Fritz Machlup argued that it did.* Joseph Stiglitz more recently has argued that development agencies such as the World Bank are filled with 'third rate economists from first rate institutions.'
When I began my professional career as a teacher and researcher in economics the two fields that I tried to contribute to were (1) comparative and development economics, and (2) the history and methodology of political economy. And whle I still consider these fields to be among the most intellectually rewarding in economics, anyone who pursues these fields will have to agree that the modal economist practicing comparative and development economics and/or history and methodology of political economy is radically different in personality and interest from the modal economist in more traditional fields such as IO or Public Economics.

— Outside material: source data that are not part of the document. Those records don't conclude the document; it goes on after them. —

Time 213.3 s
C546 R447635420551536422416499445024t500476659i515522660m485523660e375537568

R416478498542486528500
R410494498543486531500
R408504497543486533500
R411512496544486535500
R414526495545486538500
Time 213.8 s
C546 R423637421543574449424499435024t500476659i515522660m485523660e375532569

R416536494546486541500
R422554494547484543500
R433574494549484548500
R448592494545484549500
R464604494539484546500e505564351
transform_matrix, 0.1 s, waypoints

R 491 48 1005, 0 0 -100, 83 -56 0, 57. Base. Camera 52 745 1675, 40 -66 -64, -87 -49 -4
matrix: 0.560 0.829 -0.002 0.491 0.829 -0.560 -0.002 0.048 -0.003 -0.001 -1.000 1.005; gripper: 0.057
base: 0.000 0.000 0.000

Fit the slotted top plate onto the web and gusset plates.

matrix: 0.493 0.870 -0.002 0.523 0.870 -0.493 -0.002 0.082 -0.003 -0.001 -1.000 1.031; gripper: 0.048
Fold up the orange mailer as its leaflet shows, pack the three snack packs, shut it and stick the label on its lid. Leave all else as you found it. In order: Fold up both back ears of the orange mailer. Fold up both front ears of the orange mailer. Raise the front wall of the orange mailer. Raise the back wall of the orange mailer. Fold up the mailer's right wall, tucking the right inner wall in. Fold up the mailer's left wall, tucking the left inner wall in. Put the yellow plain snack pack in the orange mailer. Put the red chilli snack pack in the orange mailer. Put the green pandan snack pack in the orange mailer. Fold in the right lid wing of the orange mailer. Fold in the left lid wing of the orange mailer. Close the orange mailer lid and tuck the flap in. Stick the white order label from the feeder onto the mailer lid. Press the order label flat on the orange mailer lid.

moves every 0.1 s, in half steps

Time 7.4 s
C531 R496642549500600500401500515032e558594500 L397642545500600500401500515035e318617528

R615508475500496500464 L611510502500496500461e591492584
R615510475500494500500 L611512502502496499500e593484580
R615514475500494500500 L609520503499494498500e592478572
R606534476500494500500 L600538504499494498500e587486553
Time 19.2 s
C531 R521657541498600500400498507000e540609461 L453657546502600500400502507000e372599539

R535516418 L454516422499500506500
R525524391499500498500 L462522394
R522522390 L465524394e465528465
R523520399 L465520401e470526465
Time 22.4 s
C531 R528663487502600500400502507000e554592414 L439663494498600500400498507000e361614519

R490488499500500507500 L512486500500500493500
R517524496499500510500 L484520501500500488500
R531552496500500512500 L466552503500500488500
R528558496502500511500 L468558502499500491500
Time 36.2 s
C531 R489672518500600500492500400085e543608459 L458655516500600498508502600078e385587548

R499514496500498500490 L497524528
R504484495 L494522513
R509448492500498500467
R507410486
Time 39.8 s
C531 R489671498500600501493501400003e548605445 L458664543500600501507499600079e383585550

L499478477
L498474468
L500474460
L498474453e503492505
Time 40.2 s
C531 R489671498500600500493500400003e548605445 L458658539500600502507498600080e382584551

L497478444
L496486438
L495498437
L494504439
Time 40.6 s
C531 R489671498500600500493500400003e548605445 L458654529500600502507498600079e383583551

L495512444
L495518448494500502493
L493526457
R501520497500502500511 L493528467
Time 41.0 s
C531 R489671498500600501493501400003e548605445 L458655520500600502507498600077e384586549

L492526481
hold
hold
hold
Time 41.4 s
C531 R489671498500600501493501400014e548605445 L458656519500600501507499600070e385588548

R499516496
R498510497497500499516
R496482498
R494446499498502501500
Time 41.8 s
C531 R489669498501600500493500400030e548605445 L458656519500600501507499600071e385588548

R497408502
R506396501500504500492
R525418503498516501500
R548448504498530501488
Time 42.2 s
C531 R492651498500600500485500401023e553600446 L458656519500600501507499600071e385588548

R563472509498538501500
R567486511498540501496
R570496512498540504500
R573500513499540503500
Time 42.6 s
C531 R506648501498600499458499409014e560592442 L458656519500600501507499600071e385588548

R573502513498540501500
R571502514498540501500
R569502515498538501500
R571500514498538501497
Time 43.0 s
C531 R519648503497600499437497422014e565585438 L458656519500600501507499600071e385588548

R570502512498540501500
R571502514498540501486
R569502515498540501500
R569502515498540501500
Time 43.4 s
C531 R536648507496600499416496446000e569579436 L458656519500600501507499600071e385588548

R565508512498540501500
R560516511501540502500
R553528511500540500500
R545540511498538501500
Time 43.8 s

To a considerable extent, with the collapse of communisn in 1989, the field of comparative and development economics moved in a more traditional direction. When that changed the population pool changed. Among comparativist now-a-days you are about a likely to find a true believing Marxist as you are to find one working in the field of monetary economics. Let alone more exotic economists that used to populate the Association of Comparative Economics such as Ghandian economics, or the "small is beautiful" movement.
The development of New Growth Theory cut against Machlup's quip, and the strange intellectual diversity that once dominated the field of comparative and development economics has for all intents and purposes disappeared.
Is this a good thing or bad?
*Cited by Don Boudreaux in his review of David Warsh's Knowledge and the Wealth of Nations.
Pete: Maybe you can "get" this... one simple example at a time. So...
I recall Block's case championing the sexist boss and his relationship with his secretary (Defending the Undefendable). Let's say his analysis is consistent with the concept of a downward-sloping demand curve.
Can you imagine -- without much strain -- a criticism of the sexist boss situation that is *also* consistent with the concept of a downward-sloping demand curve? I bet you can.
So, in this example, what we perhaps have is a difference in orientation (and justification/criticism). The hard-nosed male economist applauding the sexist boss, versus the feminist economist criticizing the sexist boss, with neither economist denying the law of demand.
No?
Posted by: DPrychitko | May 16, 2008 at 09:33 AM
Oops, I must've clicked on the wrong entry.
As Roseanne Roseannadanna used to say: "Nevermind."
Posted by: DPrychitko | May 16, 2008 at 09:35 AM
Going back to Pete's original point: When I was in grad school it was widely believed (not by me, of course) that less-qualified students -- women, in particular -- tended to self-select into "softer" fields like labor economics, demography, and environmental economics while eschewing economic theory, monetary economics, econometrics, and the like. I remember one of my male classmates being teased for going into labor economics, a "chick field."